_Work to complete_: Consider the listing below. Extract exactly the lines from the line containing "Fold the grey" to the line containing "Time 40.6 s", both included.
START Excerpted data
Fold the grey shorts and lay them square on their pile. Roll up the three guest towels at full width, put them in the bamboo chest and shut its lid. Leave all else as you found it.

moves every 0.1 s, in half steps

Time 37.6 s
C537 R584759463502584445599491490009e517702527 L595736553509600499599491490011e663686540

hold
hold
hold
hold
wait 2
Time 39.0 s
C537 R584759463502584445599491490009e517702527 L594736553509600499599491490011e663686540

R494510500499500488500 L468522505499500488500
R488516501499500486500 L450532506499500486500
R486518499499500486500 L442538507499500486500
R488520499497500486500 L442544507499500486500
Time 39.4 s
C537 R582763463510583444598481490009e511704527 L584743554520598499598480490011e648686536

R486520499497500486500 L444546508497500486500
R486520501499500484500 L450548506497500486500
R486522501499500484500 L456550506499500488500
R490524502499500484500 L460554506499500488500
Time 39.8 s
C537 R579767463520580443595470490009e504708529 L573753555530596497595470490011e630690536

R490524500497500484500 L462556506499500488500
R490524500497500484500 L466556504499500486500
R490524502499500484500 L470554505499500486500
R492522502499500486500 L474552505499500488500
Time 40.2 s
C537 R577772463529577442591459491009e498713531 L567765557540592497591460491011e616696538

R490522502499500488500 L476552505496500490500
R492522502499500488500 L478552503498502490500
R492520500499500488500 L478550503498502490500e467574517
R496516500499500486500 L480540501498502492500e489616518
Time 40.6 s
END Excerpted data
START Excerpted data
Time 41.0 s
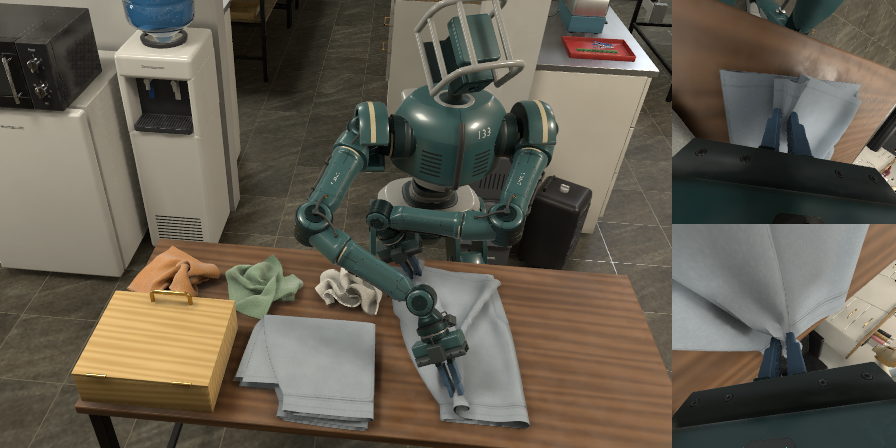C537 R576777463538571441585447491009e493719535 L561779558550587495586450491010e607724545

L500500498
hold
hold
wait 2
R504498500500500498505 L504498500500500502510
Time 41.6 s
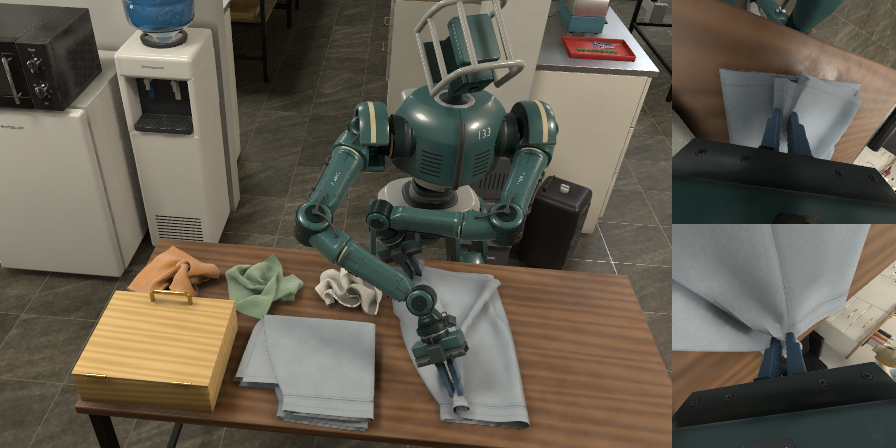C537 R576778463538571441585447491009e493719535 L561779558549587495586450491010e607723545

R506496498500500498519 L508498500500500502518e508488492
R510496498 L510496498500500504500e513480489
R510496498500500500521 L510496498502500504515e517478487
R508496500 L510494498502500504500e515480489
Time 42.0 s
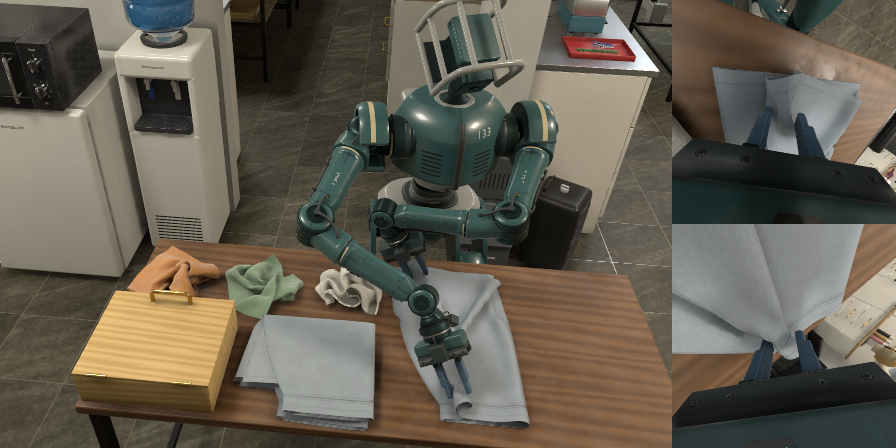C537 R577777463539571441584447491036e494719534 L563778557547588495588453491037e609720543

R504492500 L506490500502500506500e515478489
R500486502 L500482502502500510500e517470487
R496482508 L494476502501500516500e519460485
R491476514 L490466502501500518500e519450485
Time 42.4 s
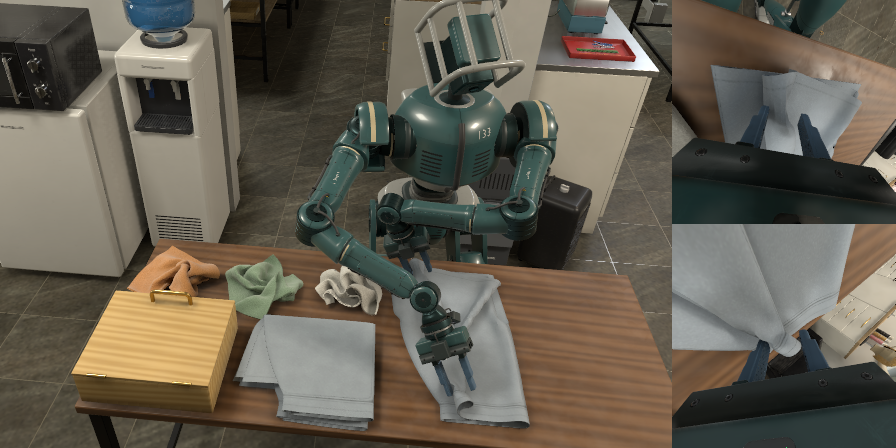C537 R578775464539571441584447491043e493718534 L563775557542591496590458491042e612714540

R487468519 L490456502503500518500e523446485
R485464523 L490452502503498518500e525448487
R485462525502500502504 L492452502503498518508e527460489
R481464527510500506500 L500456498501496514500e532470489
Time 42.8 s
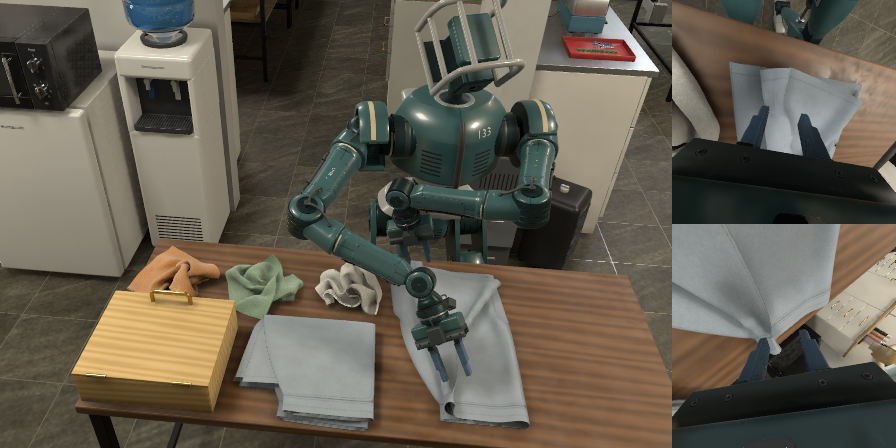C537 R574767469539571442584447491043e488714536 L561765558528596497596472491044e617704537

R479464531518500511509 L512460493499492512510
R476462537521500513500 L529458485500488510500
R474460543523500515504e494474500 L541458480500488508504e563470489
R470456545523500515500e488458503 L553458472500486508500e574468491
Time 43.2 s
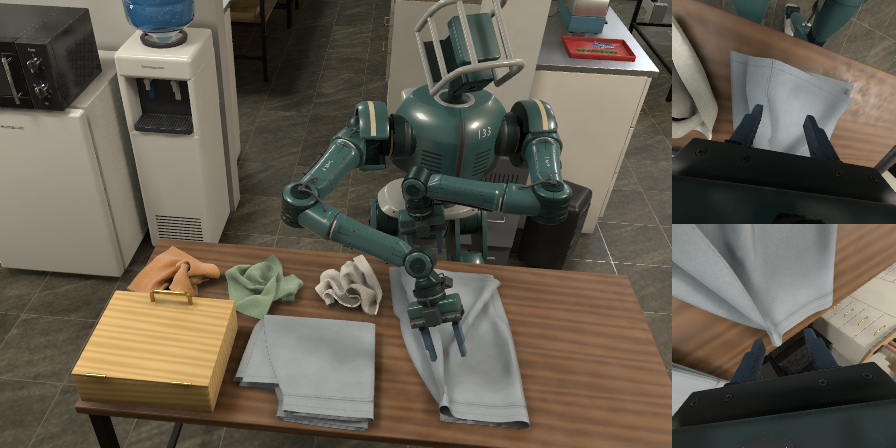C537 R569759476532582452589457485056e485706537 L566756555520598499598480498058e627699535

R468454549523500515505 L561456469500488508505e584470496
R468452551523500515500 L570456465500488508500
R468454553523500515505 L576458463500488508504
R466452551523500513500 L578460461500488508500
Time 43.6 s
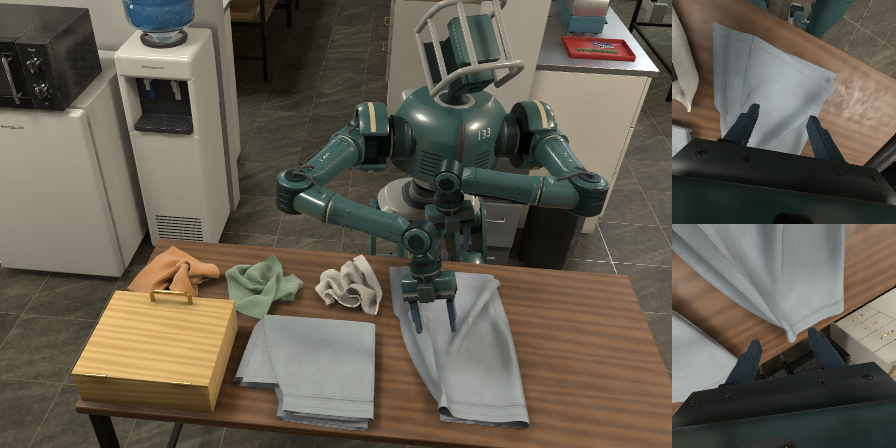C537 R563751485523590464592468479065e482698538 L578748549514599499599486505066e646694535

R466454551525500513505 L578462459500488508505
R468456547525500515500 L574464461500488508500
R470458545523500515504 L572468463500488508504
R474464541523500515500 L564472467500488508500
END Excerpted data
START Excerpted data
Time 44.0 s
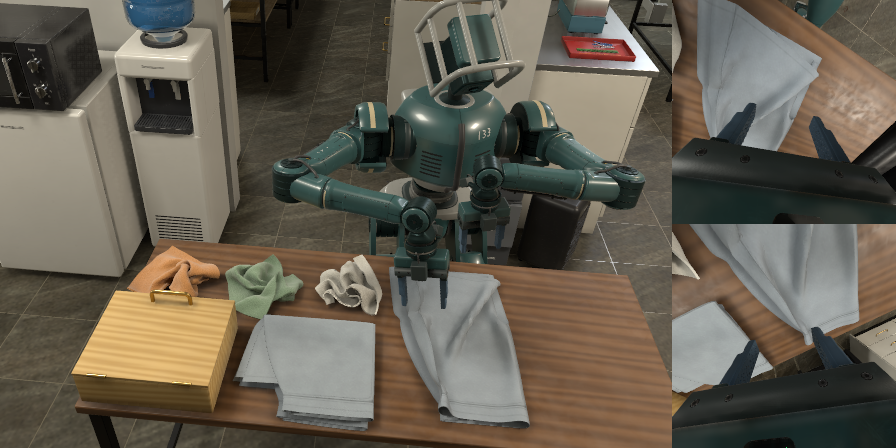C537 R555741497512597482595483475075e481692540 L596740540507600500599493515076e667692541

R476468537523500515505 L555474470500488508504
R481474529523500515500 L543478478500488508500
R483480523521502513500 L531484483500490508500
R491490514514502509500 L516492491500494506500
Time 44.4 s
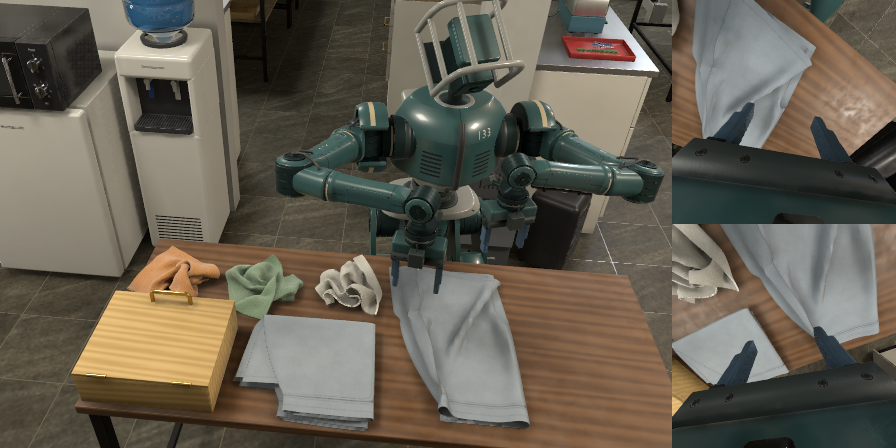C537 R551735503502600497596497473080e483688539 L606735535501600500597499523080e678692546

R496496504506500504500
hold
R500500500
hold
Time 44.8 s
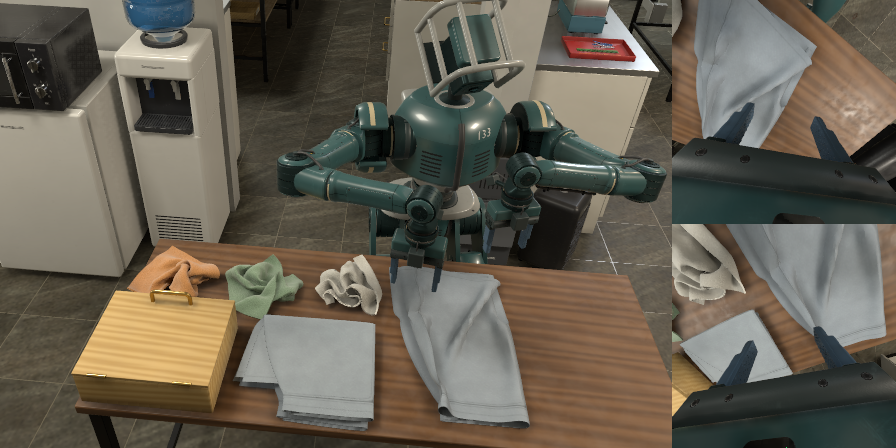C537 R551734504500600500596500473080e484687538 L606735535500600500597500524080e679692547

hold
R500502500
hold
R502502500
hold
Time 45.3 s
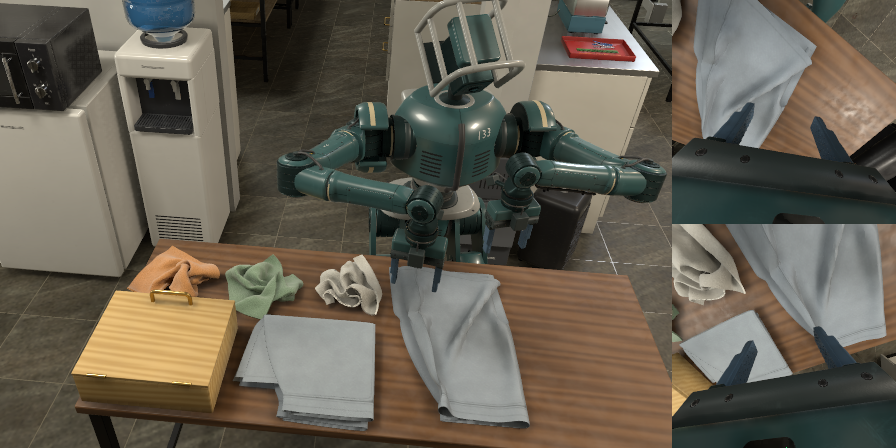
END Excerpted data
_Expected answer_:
Fold the grey shorts and lay them square on their pile. Roll up the three guest towels at full width, put them in the bamboo chest and shut its lid. Leave all else as you found it.

moves every 0.1 s, in half steps

Time 37.6 s
C537 R584759463502584445599491490009e517702527 L595736553509600499599491490011e663686540

hold
hold
hold
hold
wait 2
Time 39.0 s
C537 R584759463502584445599491490009e517702527 L594736553509600499599491490011e663686540

R494510500499500488500 L468522505499500488500
R488516501499500486500 L450532506499500486500
R486518499499500486500 L442538507499500486500
R488520499497500486500 L442544507499500486500
Time 39.4 s
C537 R582763463510583444598481490009e511704527 L584743554520598499598480490011e648686536

R486520499497500486500 L444546508497500486500
R486520501499500484500 L450548506497500486500
R486522501499500484500 L456550506499500488500
R490524502499500484500 L460554506499500488500
Time 39.8 s
C537 R579767463520580443595470490009e504708529 L573753555530596497595470490011e630690536

R490524500497500484500 L462556506499500488500
R490524500497500484500 L466556504499500486500
R490524502499500484500 L470554505499500486500
R492522502499500486500 L474552505499500488500
Time 40.2 s
C537 R577772463529577442591459491009e498713531 L567765557540592497591460491011e616696538

R490522502499500488500 L476552505496500490500
R492522502499500488500 L478552503498502490500
R492520500499500488500 L478550503498502490500e467574517
R496516500499500486500 L480540501498502492500e489616518
Time 40.6 s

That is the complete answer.